Cineuropa: How did you get the idea for the film and how did you collaborate with scriptwriter Alex Haridi?
Håkon Liu: I started out with the idea of sending actress Pernilla August to Taiwan, simply because I couldn’t come up with a story for her that was set in Sweden. Somehow the ingredients seemed right and the story fell into place. So I took Alex, with whom I worked with before, to experience Taipei. We talked and talked for several days and in a few weeks he came up with the first draft.
How did you convince Pernilla August to play the lead role and how was your collaboration?

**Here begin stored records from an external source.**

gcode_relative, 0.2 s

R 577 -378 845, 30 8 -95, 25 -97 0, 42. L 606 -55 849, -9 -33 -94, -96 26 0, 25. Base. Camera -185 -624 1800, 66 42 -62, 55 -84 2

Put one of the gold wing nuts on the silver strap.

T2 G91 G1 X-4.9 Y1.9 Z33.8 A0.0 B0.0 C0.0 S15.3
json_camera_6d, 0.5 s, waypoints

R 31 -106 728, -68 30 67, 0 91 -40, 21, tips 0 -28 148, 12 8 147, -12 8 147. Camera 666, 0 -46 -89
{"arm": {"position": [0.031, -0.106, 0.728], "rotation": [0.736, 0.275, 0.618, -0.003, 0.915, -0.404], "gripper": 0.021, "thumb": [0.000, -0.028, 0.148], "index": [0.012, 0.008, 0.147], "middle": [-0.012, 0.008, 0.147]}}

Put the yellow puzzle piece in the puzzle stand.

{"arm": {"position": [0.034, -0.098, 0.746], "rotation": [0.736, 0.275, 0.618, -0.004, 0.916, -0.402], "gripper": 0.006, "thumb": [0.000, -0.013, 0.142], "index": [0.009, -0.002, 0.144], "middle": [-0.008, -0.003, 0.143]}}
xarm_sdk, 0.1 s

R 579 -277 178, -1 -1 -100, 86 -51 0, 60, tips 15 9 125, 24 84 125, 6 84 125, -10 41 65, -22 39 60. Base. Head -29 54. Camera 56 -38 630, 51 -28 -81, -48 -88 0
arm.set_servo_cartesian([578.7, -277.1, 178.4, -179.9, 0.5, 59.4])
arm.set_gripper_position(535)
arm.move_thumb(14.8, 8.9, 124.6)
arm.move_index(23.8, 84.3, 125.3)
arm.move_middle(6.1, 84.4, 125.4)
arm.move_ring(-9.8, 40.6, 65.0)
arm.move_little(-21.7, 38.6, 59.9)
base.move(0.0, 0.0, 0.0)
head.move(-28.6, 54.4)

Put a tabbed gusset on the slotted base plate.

Before I presented the story to Pernilla, I exercised some emotional blackmail, making her realize that I wouldn’t be able to make the film if she turned it down. Nobody else could play the part, I really meant it. Luckily she said yes. And she loved the story. Working with her was my best experience ever, both difficult and fantastic. Difficult because she sometimes was even more stubborn than me. Fantastic because her acting is gorgeous.
How was the experience of shooting the film in Taiwan, where you grew up?
Tough and fun at the same time. My challenge was to balance the Taiwanese and the Swedish way of filmmaking. On one hand, filmmakers seem to be alike all over the world, sharing the same passion for film. On the other hand, when cultural misunderstandings came up, I was the only binding link, being half Chinese. Because these misunderstandings sometimes simply cannot be explained, everyone needed to be a bit more generous.
The film has been compared to Lost in Translation, with the hotel settings; vision of the city; mix of Swedish, Mandarin and English. Did you have this film in mind or other films when making Miss Kicki?
Although I love the film, I thought of Lost in Translation as in things I didn’t want to do with mine. I wanted more intimate relationships with the locals and to avoid having too much fun with culture clashes. The alienation between mother and son is more apparent than the [clash] with Chinese culture. When shooting in Taiwan early humanistic works of Ang Lee and Hou Hsiao Hsien came up from my childhood and perhaps influenced me indirectly.
Producer Lizette Jonjic has been with you since your very first short film. Was that a comforting experience, to have her on board your feature debut?
Yes. Lizette and I are very loyal to each other, and she is very supportive of me, even if it means being brutally honest. We managed to stay tight and have fun even when Miss Kicki seemed impossible at times.
The film received rave reviews in the Swedish press. How was the film received by Swedish audiences? Has it sold to other territories? The film was very well received both in Sweden and Taiwan and it has been sold to several countries in Europe.
How does it feel to be Variety’s Choice at Karlovy Vary?
I’m very much looking forward to meeting the other talented directors, and since I am one of them, I feel a little bit talented myself and very honoured.
What’s your next project?
The title is Fuck Me, Kill Me, Hug Me and it’s a passionate love story about two teenage runaways.